Dery is unflinching about why his agency had its recent losing streak, although to be fair, even in losing Woolworths Supermarkets to Droga5, M&C Saatchi retained the Masters hardware account and Dick Smith.

“In all three cases it wasn’t a function of our performance,” he says. “It wasn’t a function of what we deliver or how we work with them all, it was simply a function of ANZ, Woolworths and Qantas having completely new management and a completely new environment. It was very much about new management saying it was time for a refresh, time for a change. I don’t agree with it, to be honest, but I understand it. It’s why we got a perfect storm.”

But with new clients including Etihad, Commonwealth Bank, Google and Tennis Australia, Dery is back feeling perky about the agency’s future.

“We’ve now got big clients with new relationships,” he says. “So there’s much less of a risk of losing them simply because of tenure. We still might lose them, you never know. We never take anything for granted.”

Dery also says a move to New York is permanently off the table for him. He was to have made the move to fire up M&C’s US operations three years ago but shoring up the local business took precedence. Now the US is getting traction and Dery isn’t going anywhere. “I’m here,” he says.



Crunching the numbers

Tom Dery is fired up about the criticism aimed at his company for being a low-cost ad agency.

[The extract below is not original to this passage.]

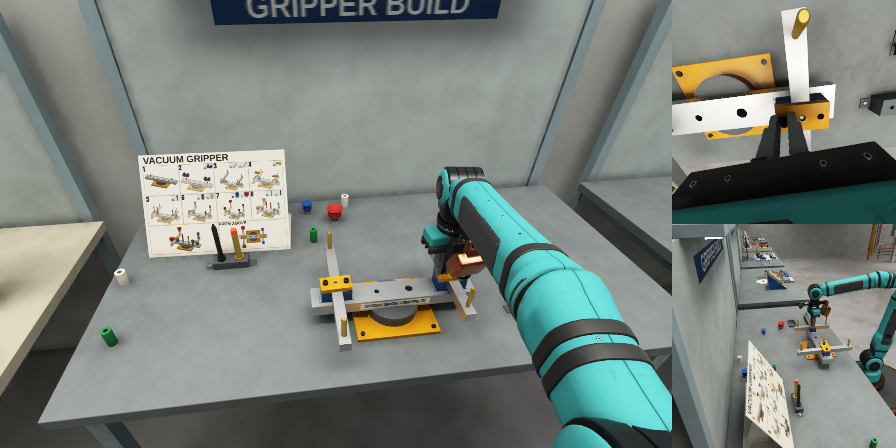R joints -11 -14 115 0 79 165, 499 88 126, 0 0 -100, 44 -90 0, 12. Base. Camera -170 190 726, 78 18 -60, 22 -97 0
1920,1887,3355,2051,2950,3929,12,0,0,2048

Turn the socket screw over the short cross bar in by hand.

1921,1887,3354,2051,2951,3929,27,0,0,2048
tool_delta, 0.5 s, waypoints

Much of it stems from the battle royale which took place between George Patterson and M&C Saatchi over Optus eight years ago. It’s impossible to know who started the price war – Dery won’t talk about it except to say everyone has got it wrong – but what did eventuate was a ferociously low fee in order for M&C to win the high-profile advertising account.

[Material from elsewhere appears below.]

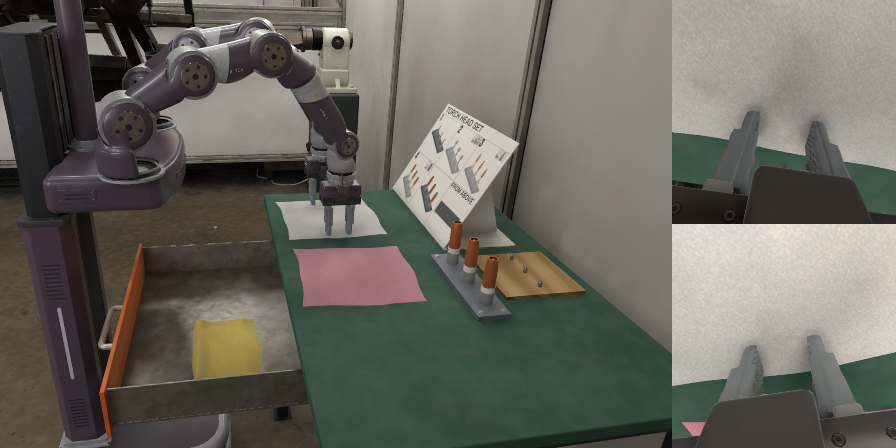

Local rivals also point to the latest accounts out of London, which do show margin pressure in Australia. In the 2011 annual report, London-based M&C chief executive David Kershaw wrote: “Having held several very large clients for many years, Australia experienced significant client churn but also delivered one of their best new business years with CPA, Dick Smith, Eftpos, Google, Lend Lease and Masters all coming on board.”

Like-for-like revenue rose 6% across Asia and Australia but profits fell 35% across the region “depressed by Australian and Chinese decreases which left a headline operating margin of 4.7%”.
That’s the evidence that rivals say proves M&C has been heavily discounting. Dery riles at the suggestion.

“The reason for that was ANZ,” he says. “I mean you suddenly lose $10 million of income in a whack and decide not to unload people because you want to have a crack at something else, your margins go. If you look at margins this year, well, it’s end of story. Of course we’re competitive, I wouldn’t deny that. But we don’t give it away. I think our performance is pretty amazing.”

Dery, in fact, says M&C Saatchi’s operating margin is 12%-15%, apart from last year when the ANZ exit hit the balance sheet. “I can’t be specific but it’s 12%-15%,” he says.



This article first appeared in the 4 May 2012 edition of AdNews.